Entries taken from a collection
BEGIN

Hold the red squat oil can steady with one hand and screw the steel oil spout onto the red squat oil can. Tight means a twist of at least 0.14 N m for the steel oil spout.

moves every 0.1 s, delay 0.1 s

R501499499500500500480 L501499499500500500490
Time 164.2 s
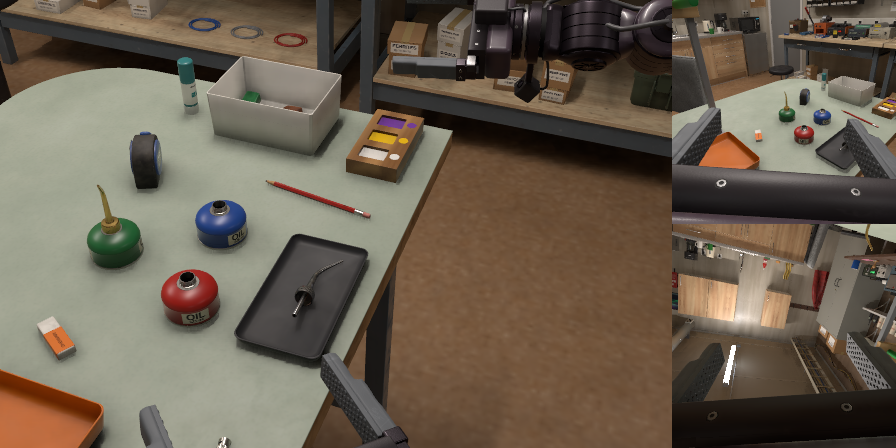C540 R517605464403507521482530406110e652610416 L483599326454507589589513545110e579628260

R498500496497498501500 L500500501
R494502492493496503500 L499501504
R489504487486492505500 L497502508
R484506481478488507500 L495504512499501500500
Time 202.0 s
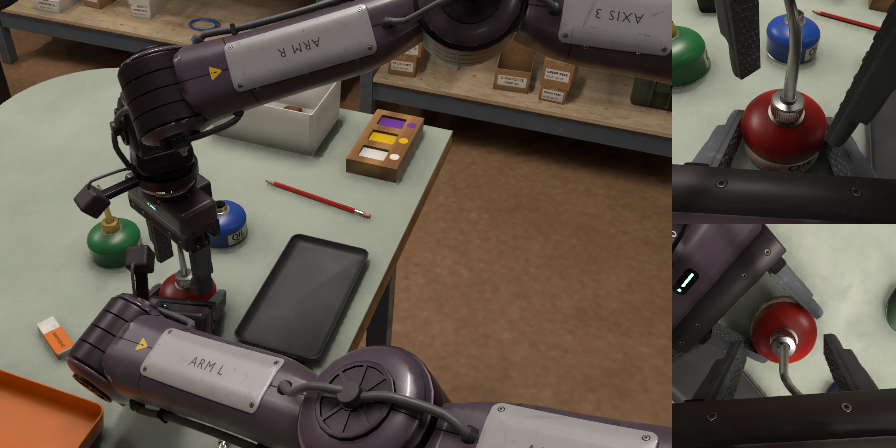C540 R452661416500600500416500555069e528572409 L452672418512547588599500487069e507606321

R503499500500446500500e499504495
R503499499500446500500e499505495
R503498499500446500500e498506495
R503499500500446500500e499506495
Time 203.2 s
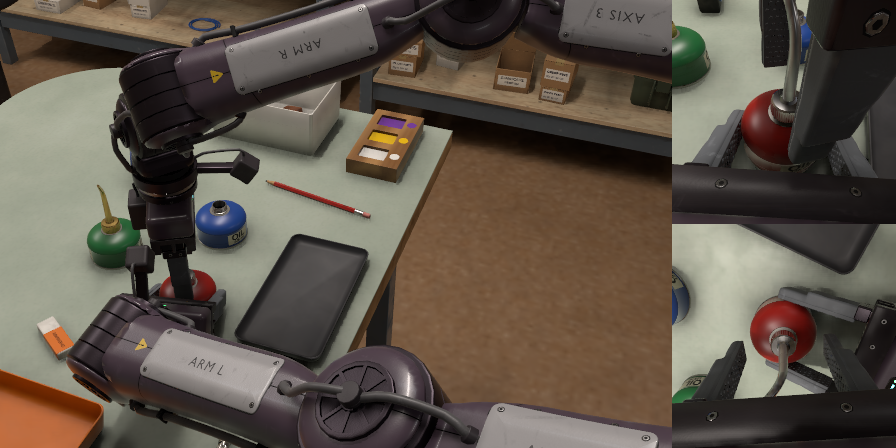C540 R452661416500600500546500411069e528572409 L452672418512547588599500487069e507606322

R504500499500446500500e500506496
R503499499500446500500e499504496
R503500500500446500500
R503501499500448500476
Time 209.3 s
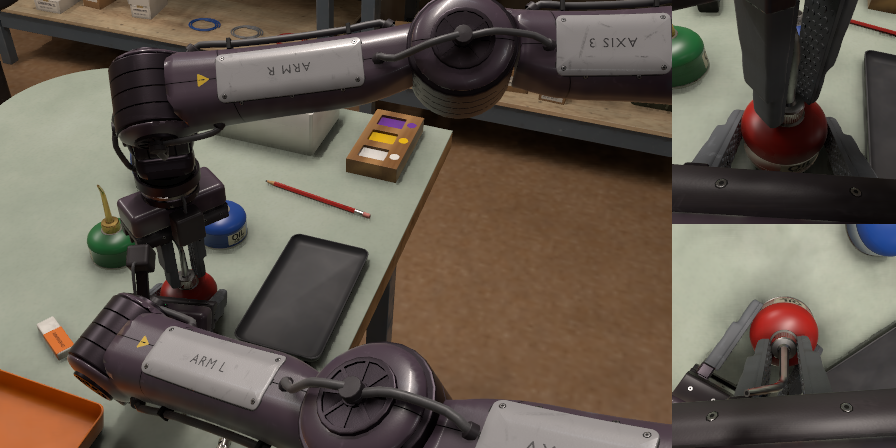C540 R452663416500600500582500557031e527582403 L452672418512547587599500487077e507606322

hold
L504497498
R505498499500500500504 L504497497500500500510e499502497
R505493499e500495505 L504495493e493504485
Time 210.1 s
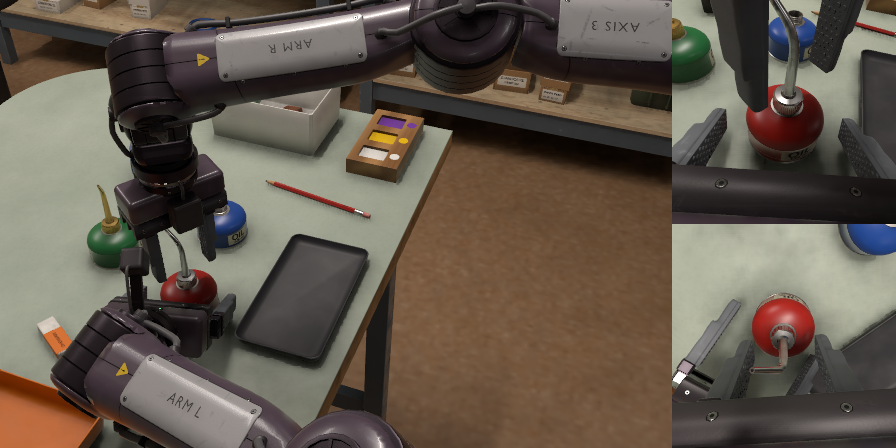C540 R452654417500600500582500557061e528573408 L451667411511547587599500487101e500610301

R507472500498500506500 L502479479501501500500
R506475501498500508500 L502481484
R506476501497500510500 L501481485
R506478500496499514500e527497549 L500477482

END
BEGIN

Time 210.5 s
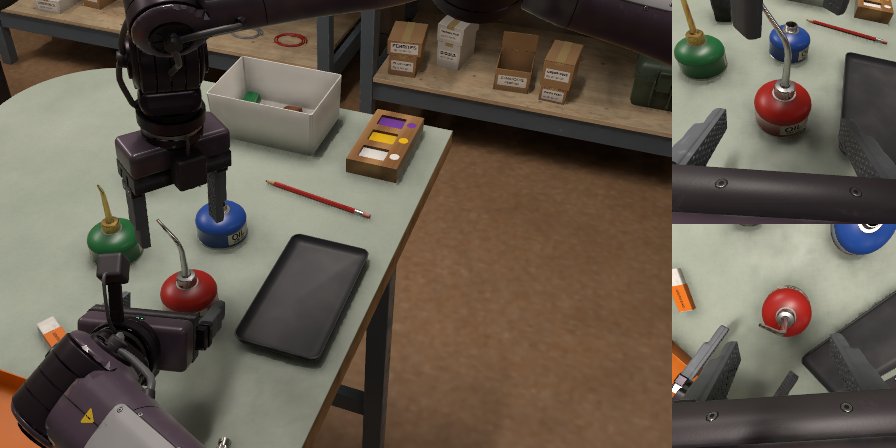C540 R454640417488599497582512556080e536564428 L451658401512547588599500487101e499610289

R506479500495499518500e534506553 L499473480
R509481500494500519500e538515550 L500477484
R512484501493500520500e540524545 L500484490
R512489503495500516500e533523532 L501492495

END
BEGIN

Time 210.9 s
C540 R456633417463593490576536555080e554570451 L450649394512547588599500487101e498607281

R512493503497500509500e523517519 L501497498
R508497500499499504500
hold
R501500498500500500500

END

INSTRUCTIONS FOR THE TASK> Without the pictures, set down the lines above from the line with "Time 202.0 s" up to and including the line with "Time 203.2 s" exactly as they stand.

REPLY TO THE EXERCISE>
Time 202.0 s
C540 R452661416500600500416500555069e528572409 L452672418512547588599500487069e507606321

R503499500500446500500e499504495
R503499499500446500500e499505495
R503498499500446500500e498506495
R503499500500446500500e499506495
Time 203.2 s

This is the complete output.